Ce sont autant d'obstacles qui rendent plus difficile l'accès au monde du travail. Aussi, pour favoriser l'insertion de ces jeunes désignés comme étant « éloignés de l'emploi », les pouvoirs publics soutiennent, depuis 1994, des initiatives de parrainages.
Des parrains bénévoles connaissant le monde de l'entreprise
L'idée : des bénévoles du monde de l'entreprise, actifs ou retraités, accompagnent un jeune tout au long de ses premières recherches d'emploi. De la réécriture du CV à la préparation aux entretiens, en passant par la mise à disposition d'un réseau professionnel.
Le parrainage est avant tout un outil de médiation et de lutte contre les discriminations pour les associations et les missions locales chargées d'aider l'insertion des jeunes.
L'opération cible les personnes ayant le plus de difficultés à accéder au monde du travail. C'est pourquoi la plupart des initiatives se sont développées dans les ZUS, où le taux de chômage peut parfois atteindre 40% chez les jeunes.
Mozaïk RH, par exemple, est un cabinet spécialisé dans le recrutement de jeunes diplômés des quartiers d'Ile-de-France. Fondé en 2007, il a instauré un système d'accompagnement en binôme auquel participe David Puterflam depuis le début.
Ancien cadre marketing d'une grande entreprise de télécommunications, ce dernier connaît bien les attentes du monde de l'entreprise :
« Lorsqu'il conduit un entretien d'embauche, un recruteur veut un candidat qui sait ce qu'il veut et dont il voit tout de suite les qualités. Or, même s'ils ont de bons diplômes, certains jeunes ont du mal à exprimer un projet professionnel cohérent. »
Et depuis qu'il est retraité, David a déjà aidé deux personnes à trouver un emploi en CDI. Pour chacune d'elles, cela a duré plusieurs mois, comme lors de son premier parrainage :
« Il s'agissait d'une jeune fille brillante, titulaire d'un Master 2 dans le domaine de la qualité environnementale. Comme elle ne trouvait rien dans son secteur, on a regardé en périphérie de son cursus et il s'est avéré qu'elle avait également de très bonnes bases en informatique.
Nous avons donc réorienté ses recherches et c'est finalement dans ce domaine qu'elle a trouvé un métier. »
Un exemple de réussite qui n'est pas isolé puisque si l'on se réfère aux principales associations (Nos quartiers ont des talents, Cap-parrainage, Fondation Agir contre l'exclusion…), des milliers de jeunes décrochent chaque année un emploi ou une formation grâce à ce type d'accompagnement.
Un système trop sélectif, pas assez généralisé
Mais dans une étude parue en décembre 2008, intitulée « Deuxième chance », la prise en charge des jeunes éloignés de l'emploi de qualité, le Credoc (Centre de recherche pour l'étude et l'observation des conditions de vie) souligne le caractère de plus en plus « élitiste et sélectif » d'une aide à l'origine pensée pour les jeunes les plus désocialisés.
Illustration avec l'association Nos quartiers ont du talent qui, née d'une initiative du Medef 93 en 2005, dans le département de Seine Saint-Denis, ne parraine que les moins de 30 ans possédant un niveau d'études allant de bac+4 à bac+8.

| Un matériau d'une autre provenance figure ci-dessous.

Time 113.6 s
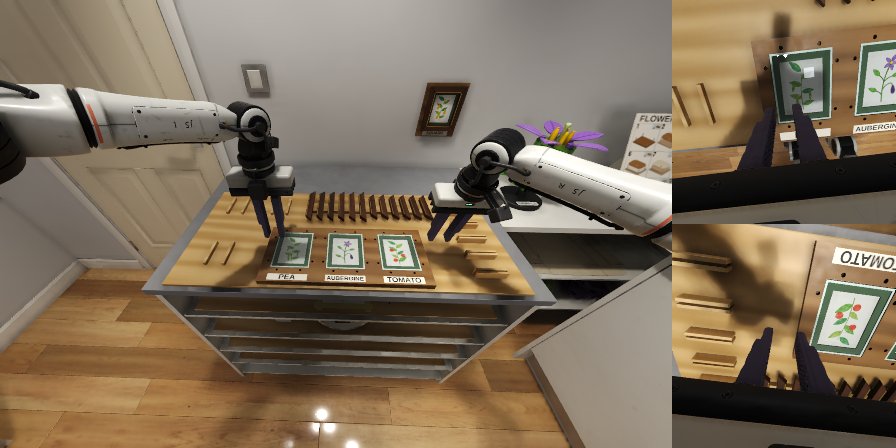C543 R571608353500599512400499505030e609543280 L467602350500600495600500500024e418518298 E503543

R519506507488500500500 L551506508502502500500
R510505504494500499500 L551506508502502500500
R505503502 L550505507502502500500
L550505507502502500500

On est là bien loin des premiers objectifs fixés par la circulaire du parrainage de 1994. Pour autant, l'association a une vraie raison d'être en ce qu'elle comble un vide flagrant en matière d'aide à l'insertion d'une certaine tranche d'âge. Rachida Oubejja, membre de Nos quartiers ont du talent, confirme :
« Contrairement aux moins qualifiés, il n'y a aucun dispositif spécifique pour les jeunes diplômés qui aspirent à des postes de cadres. Grâce à notre action, près de 2 000 jeunes ont trouvé un emploi qui correspond vraiment à leurs qualifications et à leurs aspirations. »

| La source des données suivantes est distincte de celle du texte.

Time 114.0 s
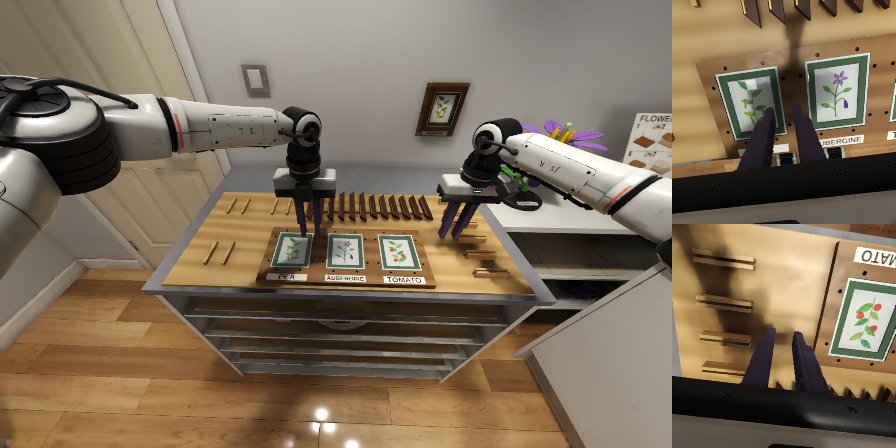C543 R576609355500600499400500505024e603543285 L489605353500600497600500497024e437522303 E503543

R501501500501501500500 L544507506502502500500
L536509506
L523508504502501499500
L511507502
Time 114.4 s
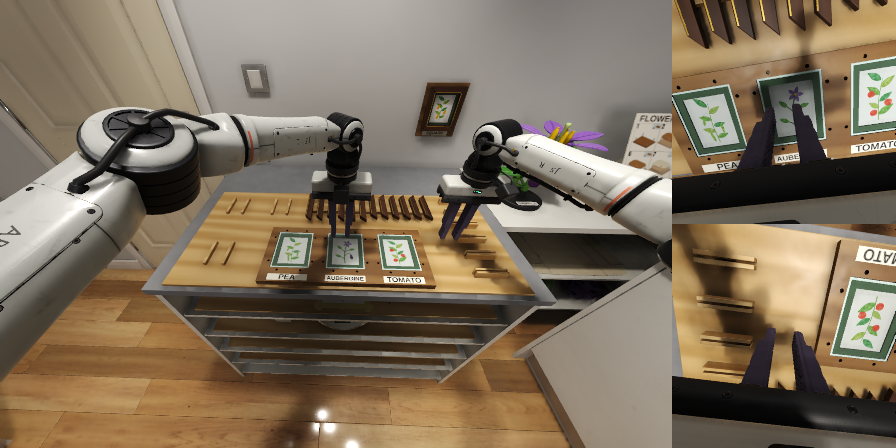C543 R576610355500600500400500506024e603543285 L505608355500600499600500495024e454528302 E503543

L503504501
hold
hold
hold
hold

Les grandes entreprises sont moins adaptées au parrainage que les PME
Autre limite à l'efficacité du parrainage : même si les grands groupes tendent à favoriser davantage la diversité du recrutement, ce sont les PME et les TPE qui restent les plus enclines à engager des jeunes aux profils plus variés.
C'est pourquoi elles sont les premières sollicitées par les missions locales pour y trouver à la fois parrains et débouchés. Du moins, c'était encore le cas il y a peu. Exemple à Saverne, dans le Bas-Rhin, où la directrice, Manuela Anthony, avoue avoir des difficultés à recruter des bénévoles :
« Nous faisons du parrainage depuis 2003 mais seule une dizaine de personnes est aujourd'hui réellement impliquée pour mille jeunes inscrits. Ces derniers mois, on sent clairement une volonté de lever le pied.
L'an dernier, deux binômes s'étaient constitués dans le secteur de l'industrie mais les parrains n'ont pas souhaité se réengager. La crise fait que la préoccupation première est avant tout de garder son emploi. »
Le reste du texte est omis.